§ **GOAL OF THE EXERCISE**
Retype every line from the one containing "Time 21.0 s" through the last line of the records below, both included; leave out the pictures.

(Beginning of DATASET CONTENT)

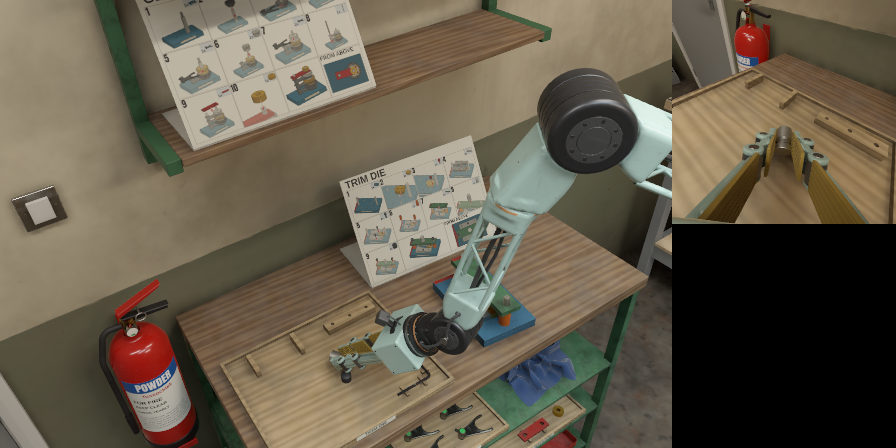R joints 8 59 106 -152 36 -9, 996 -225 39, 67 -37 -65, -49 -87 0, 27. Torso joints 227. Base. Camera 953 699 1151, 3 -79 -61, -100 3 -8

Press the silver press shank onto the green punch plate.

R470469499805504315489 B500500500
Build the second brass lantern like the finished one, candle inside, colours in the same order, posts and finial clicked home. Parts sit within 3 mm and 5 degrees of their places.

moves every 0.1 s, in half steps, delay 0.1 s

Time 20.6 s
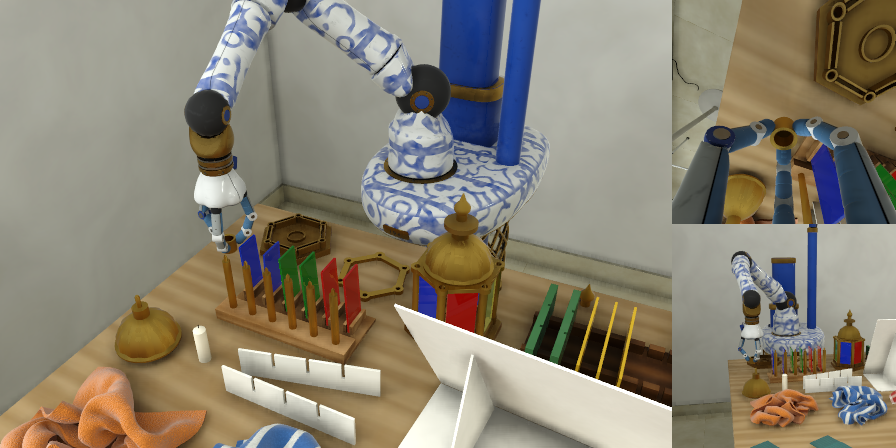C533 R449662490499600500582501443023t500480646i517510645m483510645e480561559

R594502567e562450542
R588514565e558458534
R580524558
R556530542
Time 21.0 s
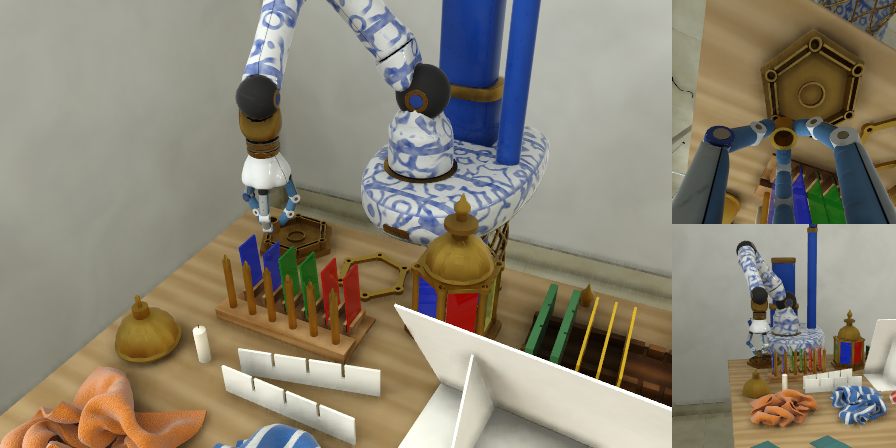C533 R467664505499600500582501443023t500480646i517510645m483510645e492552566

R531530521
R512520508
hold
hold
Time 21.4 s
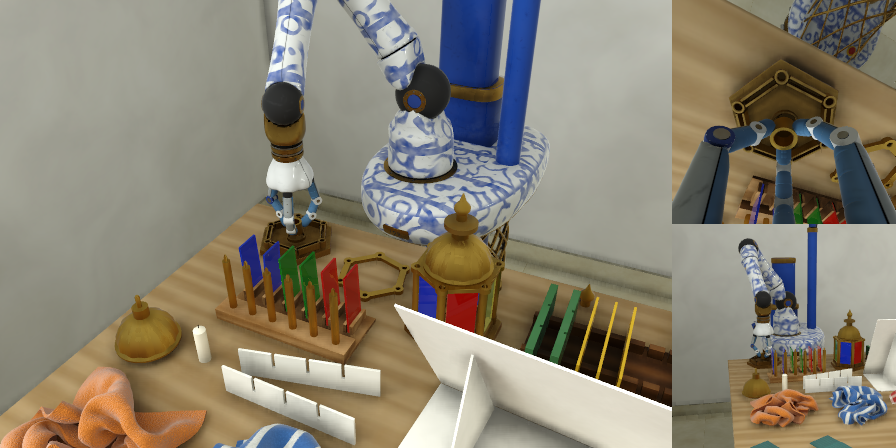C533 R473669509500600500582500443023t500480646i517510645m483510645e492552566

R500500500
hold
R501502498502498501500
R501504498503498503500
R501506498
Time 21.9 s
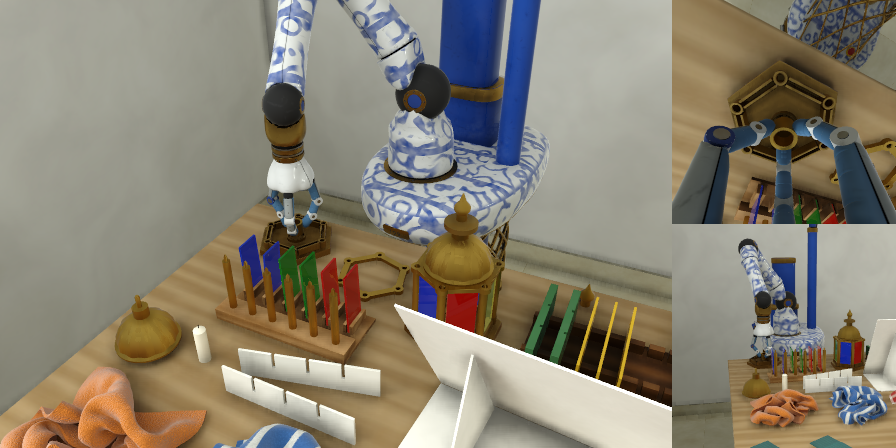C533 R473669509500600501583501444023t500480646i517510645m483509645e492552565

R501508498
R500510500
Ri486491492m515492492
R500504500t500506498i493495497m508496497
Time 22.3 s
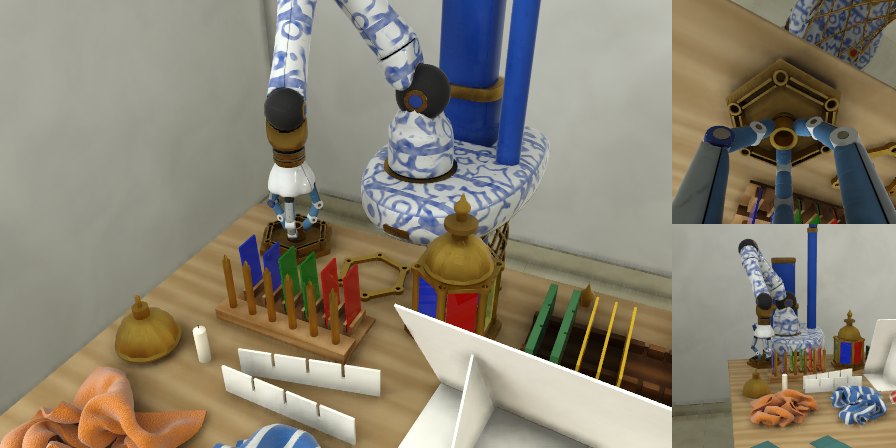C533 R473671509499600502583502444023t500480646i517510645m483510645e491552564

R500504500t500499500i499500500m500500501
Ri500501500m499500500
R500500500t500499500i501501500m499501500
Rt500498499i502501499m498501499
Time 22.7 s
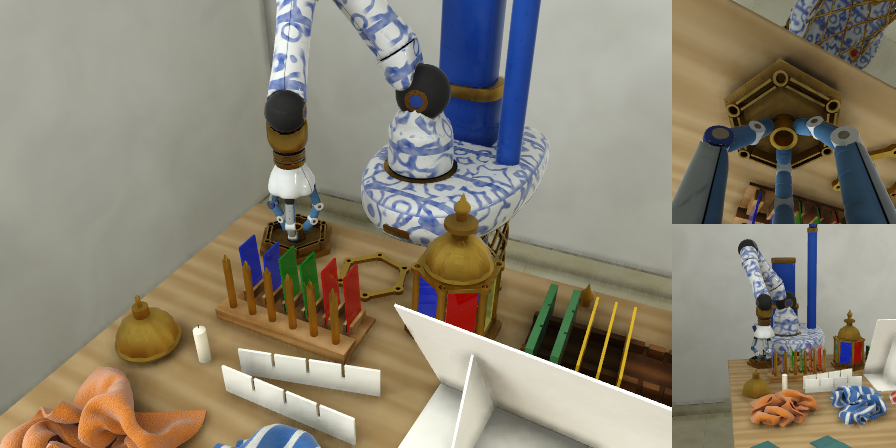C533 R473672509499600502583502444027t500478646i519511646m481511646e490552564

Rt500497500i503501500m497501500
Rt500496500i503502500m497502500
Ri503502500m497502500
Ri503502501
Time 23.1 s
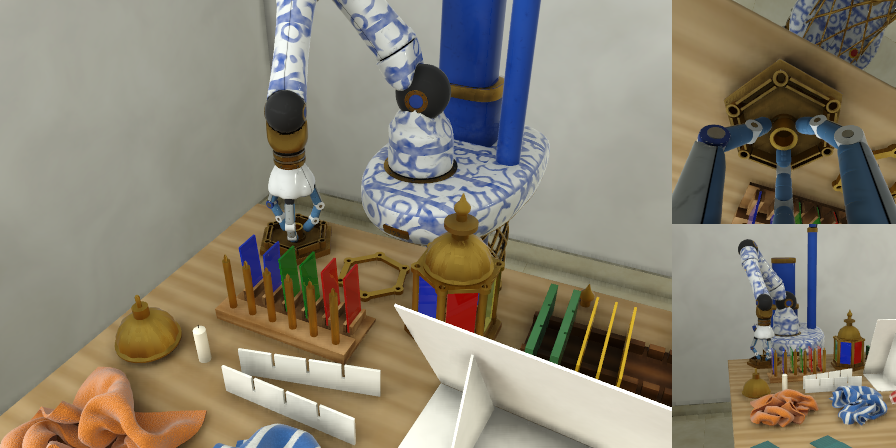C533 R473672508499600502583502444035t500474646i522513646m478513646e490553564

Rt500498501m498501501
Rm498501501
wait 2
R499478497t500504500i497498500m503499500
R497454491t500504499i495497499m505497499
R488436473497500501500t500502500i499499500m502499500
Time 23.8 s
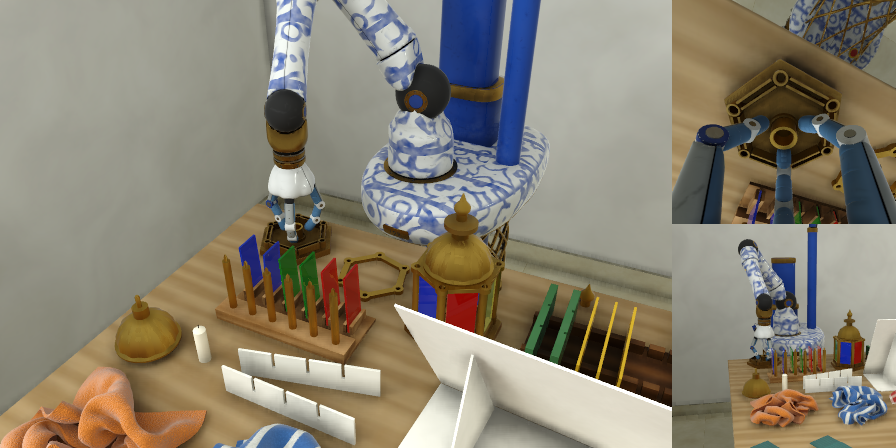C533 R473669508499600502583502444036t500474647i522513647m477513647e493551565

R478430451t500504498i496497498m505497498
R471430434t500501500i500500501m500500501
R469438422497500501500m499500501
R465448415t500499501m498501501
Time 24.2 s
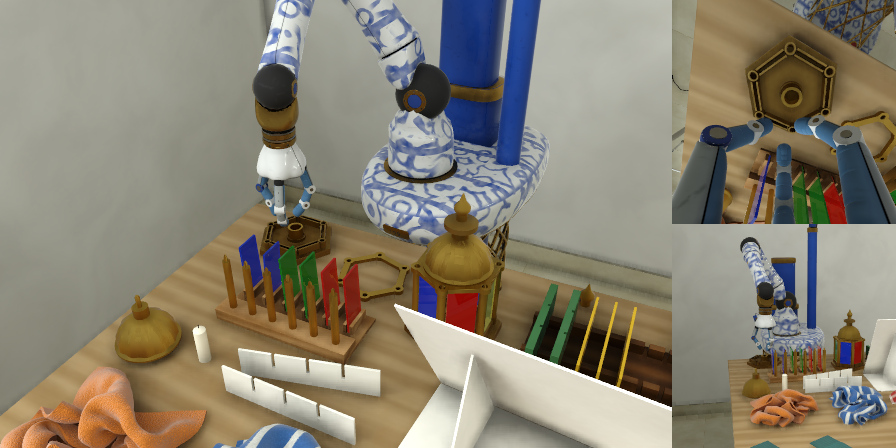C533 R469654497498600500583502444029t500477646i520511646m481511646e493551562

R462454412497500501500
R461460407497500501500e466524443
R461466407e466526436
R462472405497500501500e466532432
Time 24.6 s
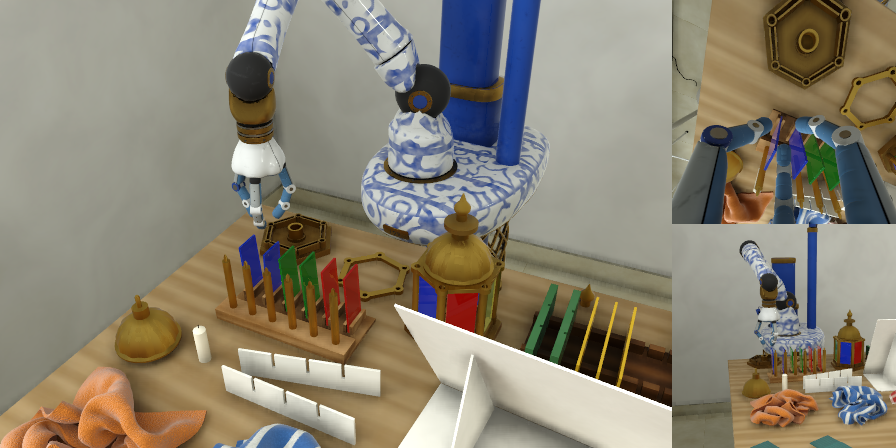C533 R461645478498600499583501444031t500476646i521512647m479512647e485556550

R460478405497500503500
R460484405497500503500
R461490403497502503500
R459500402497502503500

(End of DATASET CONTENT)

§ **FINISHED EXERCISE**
Time 21.0 s
C533 R467664505499600500582501443023t500480646i517510645m483510645e492552566

R531530521
R512520508
hold
hold
Time 21.4 s
C533 R473669509500600500582500443023t500480646i517510645m483510645e492552566

R500500500
hold
R501502498502498501500
R501504498503498503500
R501506498
Time 21.9 s
C533 R473669509500600501583501444023t500480646i517510645m483509645e492552565

R501508498
R500510500
Ri486491492m515492492
R500504500t500506498i493495497m508496497
Time 22.3 s
C533 R473671509499600502583502444023t500480646i517510645m483510645e491552564

R500504500t500499500i499500500m500500501
Ri500501500m499500500
R500500500t500499500i501501500m499501500
Rt500498499i502501499m498501499
Time 22.7 s
C533 R473672509499600502583502444027t500478646i519511646m481511646e490552564

Rt500497500i503501500m497501500
Rt500496500i503502500m497502500
Ri503502500m497502500
Ri503502501
Time 23.1 s
C533 R473672508499600502583502444035t500474646i522513646m478513646e490553564

Rt500498501m498501501
Rm498501501
wait 2
R499478497t500504500i497498500m503499500
R497454491t500504499i495497499m505497499
R488436473497500501500t500502500i499499500m502499500
Time 23.8 s
C533 R473669508499600502583502444036t500474647i522513647m477513647e493551565

R478430451t500504498i496497498m505497498
R471430434t500501500i500500501m500500501
R469438422497500501500m499500501
R465448415t500499501m498501501
Time 24.2 s
C533 R469654497498600500583502444029t500477646i520511646m481511646e493551562

R462454412497500501500
R461460407497500501500e466524443
R461466407e466526436
R462472405497500501500e466532432
Time 24.6 s
C533 R461645478498600499583501444031t500476646i521512647m479512647e485556550

R460478405497500503500
R460484405497500503500
R461490403497502503500
R459500402497502503500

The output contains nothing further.